Кестель терпел как мог.
Казалось ли ему, что ВанБарт обманул? Да. Но иногда, когда Кестель больше размышлял о том, – нет. Может, другого пути и не было? Если бы не ВанБарт, он пошел бы на дракона в первый же день после пленения Кладии и погиб бы. Погибли все, пошедшие на дракона. Уход на бой с драконом за любимую не случайно все и всегда считали высшим знаком любви и самоотверженности.
Не надо считать себя обманутым. Кестель и не считал, и не думал бы о том, если бы не давешний разговор с Алией.
Выходя в одиннадцатом часу утра из номера, Кестель встретился с Дунтелем, также покидавшим свое обиталище.
– Я вчера не спросил, так спрошу сегодня: как там поживает госпожа Алия? – осведомился Дунтель.
– Великолепно, – заверил Кестель. – Она сохраняет хладнокровие, а обстановка как нельзя тому способствует.
Перед отелем у столба с объявлениями стояли трое в пурпурных плащах. Дунтель обрадовался стражникам Камер смерти.
– Простите, я хотел бы подойти к ним, узнать обстоятельства казни, – сообщил он. – Кстати, если это не секрет – куда вы сейчас направляетесь?
Кестель редко бывал в Арголане. Тут были места, о которых знал буквально каждый и взахлеб рассказывал о них в барах по всему княжеству, а Кестель не имел понятия.
– Я хотел бы увидеть Зал Оран.
– Замечательно! Если мое присутствие вам не в тягость, я охотно пошел бы туда вместе с вами. У меня встреча сегодня, но лишь ближе к вечеру.
– Мне будет очень приятно.
– Вот и хорошо. Я присоединюсь к вам там.
Дунтель обратился к одному из стражников, блондину с коротким шрамом под глазом. Блондин с подозрением уставился на франта в безукоризненном облачении и скривился, услышав церемонное обращение. Кестель не слышал разговора, но немного встревожился. А что, если стражники захотят обидеть чудака-щеголя, который уже начал нравиться Кестелю?
Перед тем как свернуть за угол, он обернулся. Похоже, разговор протекал спокойно. Блондин перестал хмуриться и выглядел ошеломленным.
– А, сила прощения, – усмехнувшись про себя, подумал Кестель. – Она производит впечатление на каждого.
ВАрголане казнь была товаром, а Зал Оран – монументальной витриной казни.
Кестель в первую же минуту пожалел о том, что пришел сюда. На что он надеялся? Ведь представлял же то, что увидит.
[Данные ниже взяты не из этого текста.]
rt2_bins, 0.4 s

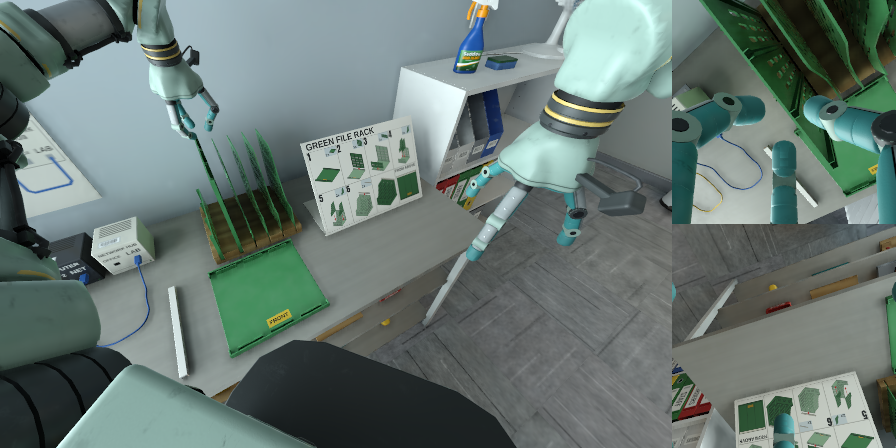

Кестель с Дунтелем шли между разделанными трупами, висящими на веревках. Было тепло и душно, в воздухе стоял непонятный мерзковатый запашок. Иссохшие лица застыли в предсмертных муках. На каждом теле висела деревянная табличка с именем и описанием злодейства. Жуткие виды, однако, не производили впечатления на местных. Висельники образовывали аллеи, по которым гуляли влюбленные, на небольших, окруженных трупами площадях оживленно переговаривались купцы.
Чем дальше заходили Кестель с Дунтелем в Зал Оран, тем сильнее менялось окружение. Появились орудия казни.
Колесо смерти, стальная кровать, гаррота, крюки, колья, железная дева… все, что когда-либо использовалось для казни в Арголане. Мумии жертв лежали и торчали среди орудий экзекуции. Тела некоторых приговоренных не удалось мумифицировать, потому выставлялись только их кости.
Миновав экспозицию останков четвертованного кузнеца, истребившего половину деревни из-за пророческих видений (каких именно, табличка не уточняла), Кестель с Дунтелем оказались у ремонтируемого экспоната. Там стояли трое высоких мужчин в одеждах служащих Зала Оран. Один держал под уздцы ломового коня. Конь помогал двоим мужчинам вставлять на место изрядного размера заостренный столб. Понятно: тут будет изображаться посажение на кол.
Дунтель подошел ближе. До того спокойный конь вздрогнул и дернулся, потянул за собой и мужчин, и всю конструкцию. Один из тех, кто поддерживал кол, бросился успокаивать коня.